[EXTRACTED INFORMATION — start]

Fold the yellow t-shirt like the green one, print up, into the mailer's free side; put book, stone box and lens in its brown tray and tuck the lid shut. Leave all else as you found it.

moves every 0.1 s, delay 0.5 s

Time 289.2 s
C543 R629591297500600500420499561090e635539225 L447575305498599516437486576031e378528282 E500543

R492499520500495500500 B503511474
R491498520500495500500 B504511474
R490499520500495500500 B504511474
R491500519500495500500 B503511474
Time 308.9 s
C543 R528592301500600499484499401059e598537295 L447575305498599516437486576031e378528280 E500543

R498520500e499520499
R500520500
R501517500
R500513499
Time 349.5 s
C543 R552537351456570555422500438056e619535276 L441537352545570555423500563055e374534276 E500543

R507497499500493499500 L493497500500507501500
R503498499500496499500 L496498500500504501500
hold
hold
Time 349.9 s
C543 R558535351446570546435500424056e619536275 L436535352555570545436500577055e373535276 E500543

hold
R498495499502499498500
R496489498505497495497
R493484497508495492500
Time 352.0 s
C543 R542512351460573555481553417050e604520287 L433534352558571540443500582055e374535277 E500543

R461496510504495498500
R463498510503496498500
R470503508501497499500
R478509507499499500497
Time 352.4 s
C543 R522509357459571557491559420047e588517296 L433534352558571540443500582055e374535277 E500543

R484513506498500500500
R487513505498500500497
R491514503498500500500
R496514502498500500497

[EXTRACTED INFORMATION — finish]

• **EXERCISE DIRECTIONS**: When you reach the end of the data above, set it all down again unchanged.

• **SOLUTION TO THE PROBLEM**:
Fold the yellow t-shirt like the green one, print up, into the mailer's free side; put book, stone box and lens in its brown tray and tuck the lid shut. Leave all else as you found it.

moves every 0.1 s, delay 0.5 s

Time 289.2 s
C543 R629591297500600500420499561090e635539225 L447575305498599516437486576031e378528282 E500543

R492499520500495500500 B503511474
R491498520500495500500 B504511474
R490499520500495500500 B504511474
R491500519500495500500 B503511474
Time 308.9 s
C543 R528592301500600499484499401059e598537295 L447575305498599516437486576031e378528280 E500543

R498520500e499520499
R500520500
R501517500
R500513499
Time 349.5 s
C543 R552537351456570555422500438056e619535276 L441537352545570555423500563055e374534276 E500543

R507497499500493499500 L493497500500507501500
R503498499500496499500 L496498500500504501500
hold
hold
Time 349.9 s
C543 R558535351446570546435500424056e619536275 L436535352555570545436500577055e373535276 E500543

hold
R498495499502499498500
R496489498505497495497
R493484497508495492500
Time 352.0 s
C543 R542512351460573555481553417050e604520287 L433534352558571540443500582055e374535277 E500543

R461496510504495498500
R463498510503496498500
R470503508501497499500
R478509507499499500497
Time 352.4 s
C543 R522509357459571557491559420047e588517296 L433534352558571540443500582055e374535277 E500543

R484513506498500500500
R487513505498500500497
R491514503498500500500
R496514502498500500497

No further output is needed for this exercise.